Numerous studies conducted on hundreds of different plant species testify to the very real and measurable growth-enhancing, water-saving, and stress-alleviating advantages that elevated atmospheric CO2 concentrations bestow upon Earth's plants (Idso and Singer, 2009; Idso and Idso, 2011). In commenting on these and many other CO2-related benefits, Wittwer (1982) wrote that "the 'green revolution' has coincided with the period of recorded rapid increase in concentration of atmospheric carbon dioxide, and it seems likely that some credit for the improved [crop] yields should be laid at the door of the CO2 buildup." Similarly, Allen et al. (1987) concluded that yields of soybeans may have been rising since at least 1800 "due to global carbon dioxide increases," while more recently, Cunniff et al. (2008) hypothesized that the rise in atmospheric CO2 following deglaciation of the most recent planetary ice age, was the trigger that launched the global agricultural enterprise.
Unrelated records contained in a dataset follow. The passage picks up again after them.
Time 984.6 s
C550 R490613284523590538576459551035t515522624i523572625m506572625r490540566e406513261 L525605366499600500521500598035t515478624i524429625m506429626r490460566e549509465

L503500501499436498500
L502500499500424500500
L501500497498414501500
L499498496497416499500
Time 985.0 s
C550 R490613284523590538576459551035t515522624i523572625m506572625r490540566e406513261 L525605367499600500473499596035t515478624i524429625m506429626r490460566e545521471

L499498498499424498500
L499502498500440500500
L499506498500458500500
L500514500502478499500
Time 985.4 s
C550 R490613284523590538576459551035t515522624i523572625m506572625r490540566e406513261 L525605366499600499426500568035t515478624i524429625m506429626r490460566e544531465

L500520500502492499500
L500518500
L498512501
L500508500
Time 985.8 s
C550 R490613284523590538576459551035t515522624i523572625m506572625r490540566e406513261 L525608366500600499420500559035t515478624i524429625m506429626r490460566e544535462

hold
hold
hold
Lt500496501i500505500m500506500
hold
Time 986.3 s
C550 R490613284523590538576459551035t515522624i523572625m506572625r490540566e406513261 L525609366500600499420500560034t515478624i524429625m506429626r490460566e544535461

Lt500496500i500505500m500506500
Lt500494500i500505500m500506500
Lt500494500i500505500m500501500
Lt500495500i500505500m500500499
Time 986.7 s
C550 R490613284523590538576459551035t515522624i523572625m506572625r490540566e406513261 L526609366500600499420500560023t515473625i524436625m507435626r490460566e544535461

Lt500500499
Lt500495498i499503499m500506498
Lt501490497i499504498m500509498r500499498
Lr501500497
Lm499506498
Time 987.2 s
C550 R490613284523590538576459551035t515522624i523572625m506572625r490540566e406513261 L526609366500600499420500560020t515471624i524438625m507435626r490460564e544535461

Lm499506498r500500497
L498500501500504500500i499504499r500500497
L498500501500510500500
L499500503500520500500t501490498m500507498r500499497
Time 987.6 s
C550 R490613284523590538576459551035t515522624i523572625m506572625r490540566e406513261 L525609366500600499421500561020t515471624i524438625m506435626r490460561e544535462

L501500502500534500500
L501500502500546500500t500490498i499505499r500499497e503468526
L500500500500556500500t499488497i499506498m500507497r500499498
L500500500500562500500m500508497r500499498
In a test of this hypothesis, Cunniff et al. designed "a controlled environment experiment using five modern-day representatives of wild C4 crop progenitors, all 'founder crops' from a variety of independent centers," which were grown individually in growth chambers maintained at atmospheric CO2 concentrations of 180, 280 and 380 ppm, characteristic of glacial, post-glacial and modern times, respectively. The results revealed that the 100-ppm increase in CO2 from glacial to postglacial levels (180 to 280 ppm) "caused a significant gain in vegetative biomass of up to 40%," together with "a reduction in the transpiration rate via decreases in stomatal conductance of ~35%," which led to "a 70% increase in water use efficiency, and a much greater productivity potential in water-limited conditions."

In discussing their results, the five researchers concluded that "these key physiological changes could have greatly enhanced the productivity of wild crop progenitors after deglaciation ... improving the productivity and survival of these wild C4 crop progenitors in early agricultural systems." And in this regard, they note that "the lowered water requirements of C4 crop progenitors under increased CO2 would have been particularly beneficial in the arid climatic regions where these plants were domesticated." For comparative purposes, they also included one C3 species in their study - Hordeum spontaneum K. Koch - and they report that it "showed a near-doubling in biomass compared with [the] 40% increase in the C4 species under growth treatments equivalent to the postglacial CO2 rise." In light of these and other similar findings (Mayeux et al., 1997), it can be appreciated that the civilizations of the past, which could not have existed without agriculture, were largely made possible by the increase in the air's CO2 content that accompanied deglaciation, and that the peoples of the Earth today are likewise indebted to this phenomenon, as well as the additional 110 ppm of CO2 the atmosphere has subsequently acquired. And as the CO2 concentration of the air continues to rise in the future, this positive externality of enhanced crop production will benefit society in the years, decades, and even centuries to come.